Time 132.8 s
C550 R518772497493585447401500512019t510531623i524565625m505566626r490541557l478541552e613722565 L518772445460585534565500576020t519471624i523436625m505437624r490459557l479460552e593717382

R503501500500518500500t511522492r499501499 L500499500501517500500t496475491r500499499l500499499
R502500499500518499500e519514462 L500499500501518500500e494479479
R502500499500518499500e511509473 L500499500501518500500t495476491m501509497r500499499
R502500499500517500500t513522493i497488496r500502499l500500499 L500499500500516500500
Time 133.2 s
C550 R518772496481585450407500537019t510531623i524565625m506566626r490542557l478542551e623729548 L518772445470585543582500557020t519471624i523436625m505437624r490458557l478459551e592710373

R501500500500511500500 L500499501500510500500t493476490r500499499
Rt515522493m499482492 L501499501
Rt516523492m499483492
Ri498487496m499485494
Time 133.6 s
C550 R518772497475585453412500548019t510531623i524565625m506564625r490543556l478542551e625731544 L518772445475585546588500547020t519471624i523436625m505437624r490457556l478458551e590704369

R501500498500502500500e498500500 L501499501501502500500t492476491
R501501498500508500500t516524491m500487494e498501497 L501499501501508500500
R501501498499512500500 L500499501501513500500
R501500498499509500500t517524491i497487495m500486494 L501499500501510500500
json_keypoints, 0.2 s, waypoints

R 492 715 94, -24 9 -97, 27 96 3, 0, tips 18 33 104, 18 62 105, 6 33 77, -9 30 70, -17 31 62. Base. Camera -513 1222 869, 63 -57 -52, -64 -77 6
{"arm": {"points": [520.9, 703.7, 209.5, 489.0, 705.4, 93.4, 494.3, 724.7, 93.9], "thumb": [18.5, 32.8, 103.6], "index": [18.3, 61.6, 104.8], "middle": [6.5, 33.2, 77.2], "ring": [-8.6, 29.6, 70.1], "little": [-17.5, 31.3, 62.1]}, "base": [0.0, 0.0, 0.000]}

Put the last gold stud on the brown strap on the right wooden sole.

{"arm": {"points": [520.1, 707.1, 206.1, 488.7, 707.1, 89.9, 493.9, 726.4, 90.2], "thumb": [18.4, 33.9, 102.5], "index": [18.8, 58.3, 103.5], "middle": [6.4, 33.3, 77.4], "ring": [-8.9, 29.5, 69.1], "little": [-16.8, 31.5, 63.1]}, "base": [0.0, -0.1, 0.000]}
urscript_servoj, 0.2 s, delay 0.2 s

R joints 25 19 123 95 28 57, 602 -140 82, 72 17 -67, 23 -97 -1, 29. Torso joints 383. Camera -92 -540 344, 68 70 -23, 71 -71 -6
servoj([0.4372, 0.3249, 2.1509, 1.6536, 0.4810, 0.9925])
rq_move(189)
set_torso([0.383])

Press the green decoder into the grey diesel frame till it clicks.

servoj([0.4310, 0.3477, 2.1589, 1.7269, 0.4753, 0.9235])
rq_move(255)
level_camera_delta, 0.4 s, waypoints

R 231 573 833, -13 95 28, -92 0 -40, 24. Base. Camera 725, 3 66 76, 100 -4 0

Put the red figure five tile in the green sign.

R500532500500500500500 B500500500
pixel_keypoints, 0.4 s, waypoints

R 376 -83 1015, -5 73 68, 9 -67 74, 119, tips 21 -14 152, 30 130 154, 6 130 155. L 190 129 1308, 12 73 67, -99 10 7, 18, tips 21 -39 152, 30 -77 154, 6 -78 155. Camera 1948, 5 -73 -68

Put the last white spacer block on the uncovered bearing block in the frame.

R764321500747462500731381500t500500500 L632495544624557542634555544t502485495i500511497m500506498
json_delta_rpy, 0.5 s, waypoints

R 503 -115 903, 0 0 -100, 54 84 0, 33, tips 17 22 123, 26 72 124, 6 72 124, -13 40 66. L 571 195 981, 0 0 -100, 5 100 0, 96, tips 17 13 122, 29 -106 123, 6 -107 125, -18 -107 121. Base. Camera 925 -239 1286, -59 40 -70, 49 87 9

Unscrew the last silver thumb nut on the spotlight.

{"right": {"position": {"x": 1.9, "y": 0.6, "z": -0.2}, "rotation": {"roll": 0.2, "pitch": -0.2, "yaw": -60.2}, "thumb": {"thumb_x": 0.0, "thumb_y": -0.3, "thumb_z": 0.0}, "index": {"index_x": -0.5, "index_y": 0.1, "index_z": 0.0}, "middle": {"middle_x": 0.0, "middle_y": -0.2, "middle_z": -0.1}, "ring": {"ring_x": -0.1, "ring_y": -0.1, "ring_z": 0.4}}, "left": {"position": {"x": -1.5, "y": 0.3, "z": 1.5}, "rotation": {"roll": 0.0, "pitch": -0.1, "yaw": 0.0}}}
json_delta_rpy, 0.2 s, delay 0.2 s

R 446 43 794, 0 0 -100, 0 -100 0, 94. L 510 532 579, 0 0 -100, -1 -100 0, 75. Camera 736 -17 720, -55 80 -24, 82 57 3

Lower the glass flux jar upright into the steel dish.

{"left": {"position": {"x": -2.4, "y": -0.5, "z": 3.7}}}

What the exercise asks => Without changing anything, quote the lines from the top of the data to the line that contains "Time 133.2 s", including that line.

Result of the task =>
Time 132.8 s
C550 R518772497493585447401500512019t510531623i524565625m505566626r490541557l478541552e613722565 L518772445460585534565500576020t519471624i523436625m505437624r490459557l479460552e593717382

R503501500500518500500t511522492r499501499 L500499500501517500500t496475491r500499499l500499499
R502500499500518499500e519514462 L500499500501518500500e494479479
R502500499500518499500e511509473 L500499500501518500500t495476491m501509497r500499499
R502500499500517500500t513522493i497488496r500502499l500500499 L500499500500516500500
Time 133.2 s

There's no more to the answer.